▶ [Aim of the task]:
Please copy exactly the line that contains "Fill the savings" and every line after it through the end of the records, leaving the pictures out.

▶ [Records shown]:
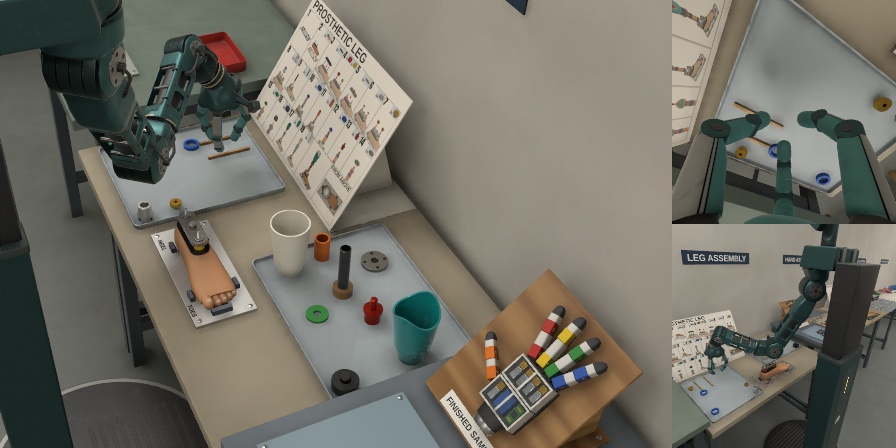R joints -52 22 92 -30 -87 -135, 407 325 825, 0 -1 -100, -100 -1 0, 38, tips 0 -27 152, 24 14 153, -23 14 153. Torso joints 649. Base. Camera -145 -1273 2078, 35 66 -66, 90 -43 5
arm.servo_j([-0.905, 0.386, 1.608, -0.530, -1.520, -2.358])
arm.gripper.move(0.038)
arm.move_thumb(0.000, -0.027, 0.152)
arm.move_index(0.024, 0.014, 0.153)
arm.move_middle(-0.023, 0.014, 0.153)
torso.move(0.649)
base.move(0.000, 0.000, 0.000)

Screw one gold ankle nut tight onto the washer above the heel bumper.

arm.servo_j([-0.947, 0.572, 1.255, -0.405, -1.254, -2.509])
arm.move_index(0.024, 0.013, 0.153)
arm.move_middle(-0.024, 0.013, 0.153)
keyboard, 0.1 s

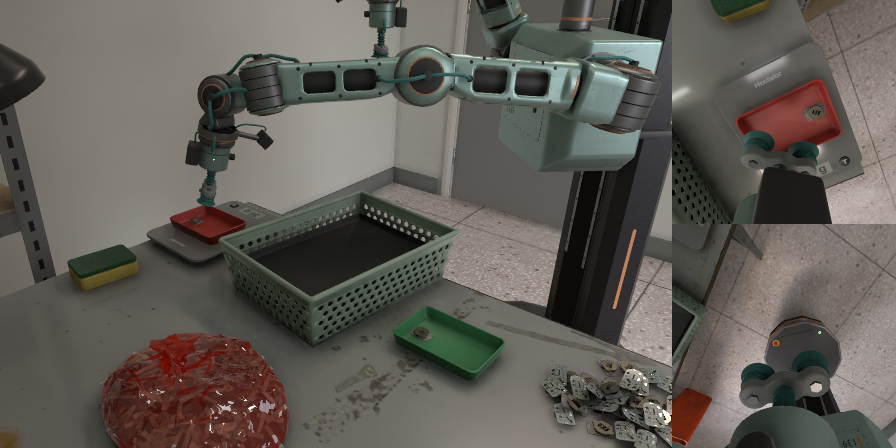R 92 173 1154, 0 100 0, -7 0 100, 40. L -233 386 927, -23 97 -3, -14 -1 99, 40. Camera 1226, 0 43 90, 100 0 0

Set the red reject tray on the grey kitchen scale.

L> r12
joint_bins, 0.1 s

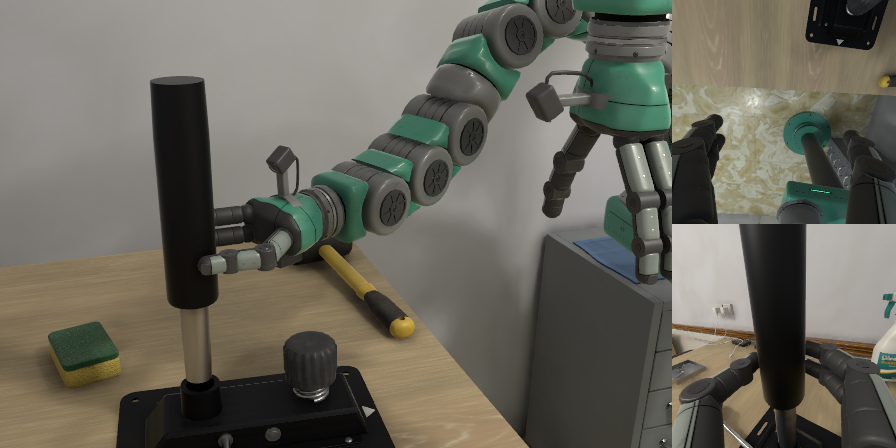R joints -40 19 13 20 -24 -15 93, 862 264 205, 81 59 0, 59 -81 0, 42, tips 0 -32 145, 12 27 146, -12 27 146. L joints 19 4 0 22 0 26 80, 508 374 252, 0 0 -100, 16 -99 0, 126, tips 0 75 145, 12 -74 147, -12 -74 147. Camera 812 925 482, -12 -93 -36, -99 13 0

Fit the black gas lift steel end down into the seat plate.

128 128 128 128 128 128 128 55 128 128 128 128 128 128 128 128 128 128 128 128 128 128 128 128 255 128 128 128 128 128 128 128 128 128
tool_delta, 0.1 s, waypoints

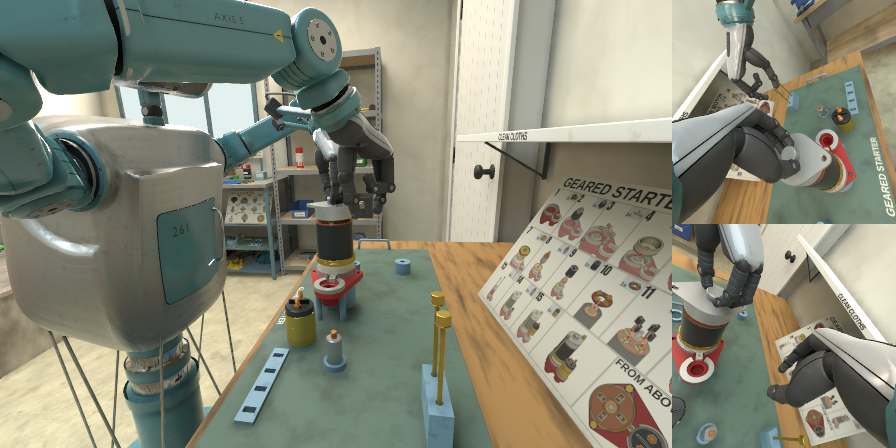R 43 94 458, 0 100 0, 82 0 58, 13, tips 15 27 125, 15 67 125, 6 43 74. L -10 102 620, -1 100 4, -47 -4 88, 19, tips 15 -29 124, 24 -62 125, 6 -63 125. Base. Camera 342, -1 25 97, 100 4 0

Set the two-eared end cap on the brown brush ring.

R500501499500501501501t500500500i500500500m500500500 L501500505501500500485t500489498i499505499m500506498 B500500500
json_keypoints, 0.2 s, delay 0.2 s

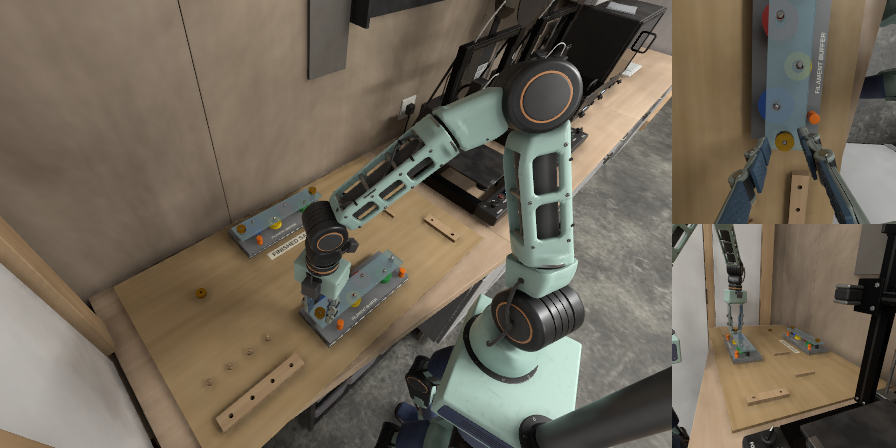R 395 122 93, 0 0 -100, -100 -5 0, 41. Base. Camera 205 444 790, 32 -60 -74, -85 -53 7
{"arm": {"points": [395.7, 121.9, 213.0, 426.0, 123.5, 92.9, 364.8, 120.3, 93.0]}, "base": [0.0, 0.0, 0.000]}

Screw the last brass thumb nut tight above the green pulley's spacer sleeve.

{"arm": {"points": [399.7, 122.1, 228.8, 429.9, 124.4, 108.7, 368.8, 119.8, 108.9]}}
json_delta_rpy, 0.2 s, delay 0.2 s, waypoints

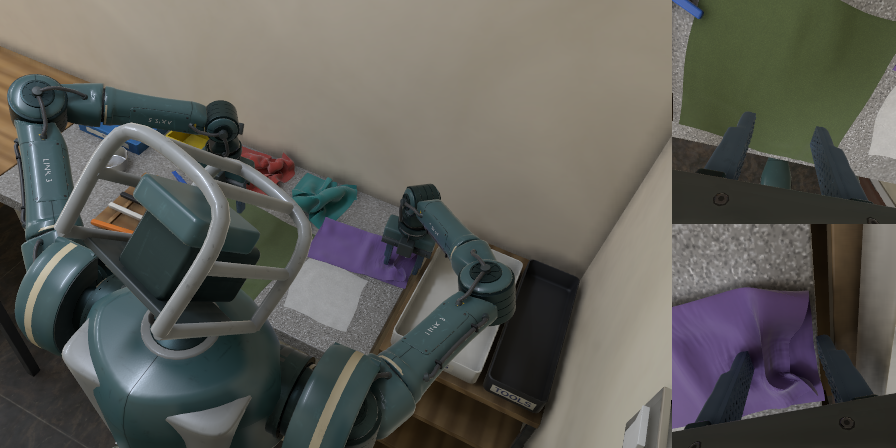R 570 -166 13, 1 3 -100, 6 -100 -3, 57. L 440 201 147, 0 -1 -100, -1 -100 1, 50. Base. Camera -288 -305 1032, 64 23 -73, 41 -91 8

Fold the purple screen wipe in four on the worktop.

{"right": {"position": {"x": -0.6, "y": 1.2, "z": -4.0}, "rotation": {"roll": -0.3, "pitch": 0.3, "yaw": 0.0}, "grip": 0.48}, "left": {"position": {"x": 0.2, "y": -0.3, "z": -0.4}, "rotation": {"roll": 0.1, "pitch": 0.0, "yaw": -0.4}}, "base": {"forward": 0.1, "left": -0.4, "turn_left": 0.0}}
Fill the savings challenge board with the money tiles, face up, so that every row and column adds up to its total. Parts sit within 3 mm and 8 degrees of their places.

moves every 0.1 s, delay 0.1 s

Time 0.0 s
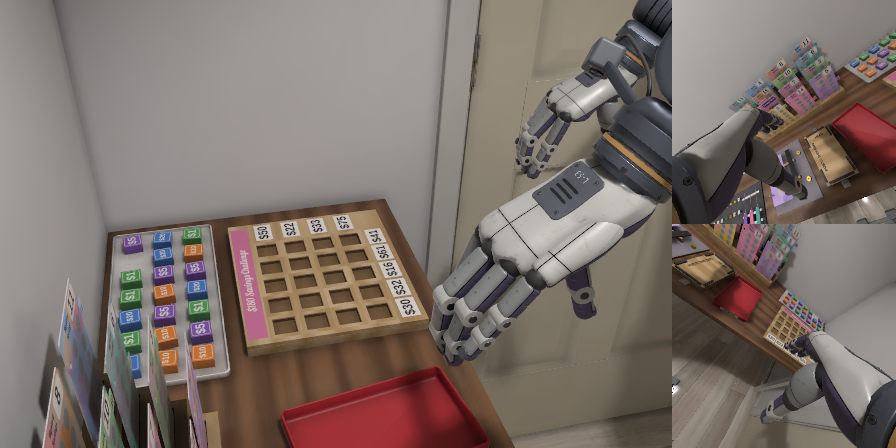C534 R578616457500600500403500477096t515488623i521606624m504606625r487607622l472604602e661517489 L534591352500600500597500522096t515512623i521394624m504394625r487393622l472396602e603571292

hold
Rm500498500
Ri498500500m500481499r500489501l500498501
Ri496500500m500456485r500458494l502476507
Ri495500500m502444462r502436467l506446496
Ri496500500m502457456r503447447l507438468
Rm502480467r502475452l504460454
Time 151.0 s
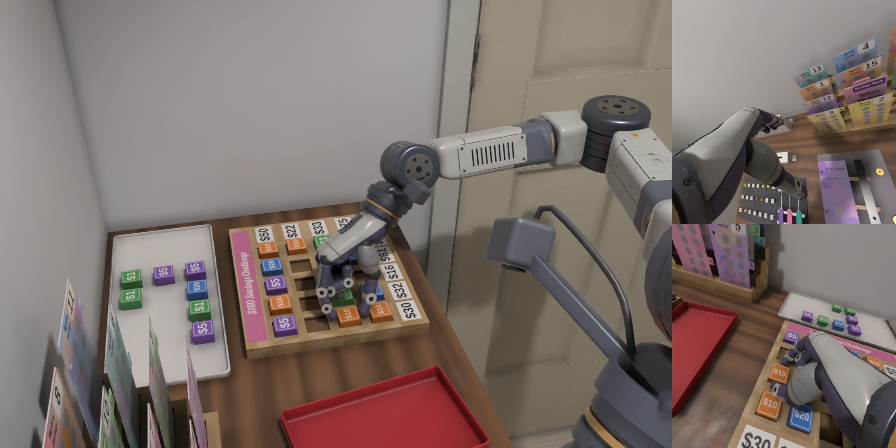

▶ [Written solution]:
Fill the savings challenge board with the money tiles, face up, so that every row and column adds up to its total. Parts sit within 3 mm and 8 degrees of their places.

moves every 0.1 s, delay 0.1 s

Time 0.0 s
C534 R578616457500600500403500477096t515488623i521606624m504606625r487607622l472604602e661517489 L534591352500600500597500522096t515512623i521394624m504394625r487393622l472396602e603571292

hold
Rm500498500
Ri498500500m500481499r500489501l500498501
Ri496500500m500456485r500458494l502476507
Ri495500500m502444462r502436467l506446496
Ri496500500m502457456r503447447l507438468
Rm502480467r502475452l504460454
Time 151.0 s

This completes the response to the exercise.